PiperOrigin-RevId: 842691111
diff --git a/jax/_src/pallas/mosaic_gpu/core.py b/jax/_src/pallas/mosaic_gpu/core.py
@@ -431,18 +431,17 @@ def flatten_ref_union(ref_union: AbstractRefUnion) -> tuple[_Ref, ...]:
     union_bytes = 0
     for ref_group in ref_union.refs:
       byte_offset = 0
-      for ref in jax.tree.leaves(ref_group):
+      def unflatten(ref):
+        nonlocal byte_offset
         byte_offset = align_to(byte_offset, SMEM_ALIGNMENT)
         assert isinstance(ref, state.AbstractRef) or isinstance(
             ref, pallas_core.TransformedRef
         )
         if not isinstance(ref, pallas_core.TransformedRef):
           ref = pallas_core.TransformedRef(ref, transforms=())
         transform = ExtractAliasedRef.from_transformed_ref(ref, byte_offset)
-        flat_refs.append(
-            pallas_core.TransformedRef(
-                ref_union, transforms=(transform, *ref.transforms)
-            )
+        result = pallas_core.TransformedRef(
+            ref_union, transforms=(transform, *ref.transforms)
         )
         if jnp.issubdtype(ref.dtype, jnp.integer):
           nbits = jnp.iinfo(ref.dtype).bits
@@ -457,26 +456,29 @@ def flatten_ref_union(ref_union: AbstractRefUnion) -> tuple[_Ref, ...]:
               f" {ref.dtype}{ref.shape}"
           )
         byte_offset += ref_bits // 8
+        return result
+      flat_refs.append(jax.tree.map(unflatten, ref_group))
       union_bytes = max(union_bytes, byte_offset)
     assert union_bytes == ref_union.shape[0]

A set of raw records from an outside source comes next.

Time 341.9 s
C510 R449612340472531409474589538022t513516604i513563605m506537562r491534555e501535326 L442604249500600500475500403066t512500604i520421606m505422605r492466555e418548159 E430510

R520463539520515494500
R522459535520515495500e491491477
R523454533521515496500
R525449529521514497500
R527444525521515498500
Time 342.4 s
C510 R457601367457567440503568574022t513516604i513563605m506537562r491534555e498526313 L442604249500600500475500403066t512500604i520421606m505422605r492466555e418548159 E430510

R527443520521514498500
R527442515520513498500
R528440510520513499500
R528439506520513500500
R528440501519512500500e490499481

   elif ref_union.memory_space == TMEM:
     union_cols = 0
     for ref_group in ref_union.refs:
       col_offset = 0
-      for ref in jax.tree.leaves(ref_group):
+      def unflatten(ref):
+        nonlocal col_offset
         col_offset = align_to(col_offset, TMEM_COL_ALIGNMENT)
         if not isinstance(ref, pallas_core.TransformedRef):
           ref = pallas_core.TransformedRef(ref, transforms=())

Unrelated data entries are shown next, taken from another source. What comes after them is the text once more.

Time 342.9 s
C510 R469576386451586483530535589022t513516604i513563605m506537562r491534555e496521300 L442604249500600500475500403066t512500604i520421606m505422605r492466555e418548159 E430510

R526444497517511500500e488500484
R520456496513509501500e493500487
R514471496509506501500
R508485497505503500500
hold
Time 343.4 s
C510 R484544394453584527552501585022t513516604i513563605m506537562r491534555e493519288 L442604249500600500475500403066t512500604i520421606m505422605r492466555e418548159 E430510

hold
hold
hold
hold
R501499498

         ncols = ref.layout.cols_in_shape(ref.shape,
                                          dtypes.itemsize_bits(ref.dtype))
         transform = ExtractAliasedRef.from_transformed_ref(
             ref, col_offset, layout=ref.layout)
-        flat_refs.append(
-            pallas_core.TransformedRef(
-                ref_union, transforms=(transform, *ref.transforms)
-            )
+        result = pallas_core.TransformedRef(
+            ref_union, transforms=(transform, *ref.transforms)
         )
         col_offset += ncols
+        return result
+      flat_refs.append(jax.tree.map(unflatten, ref_group))
       union_cols = max(union_cols, col_offset)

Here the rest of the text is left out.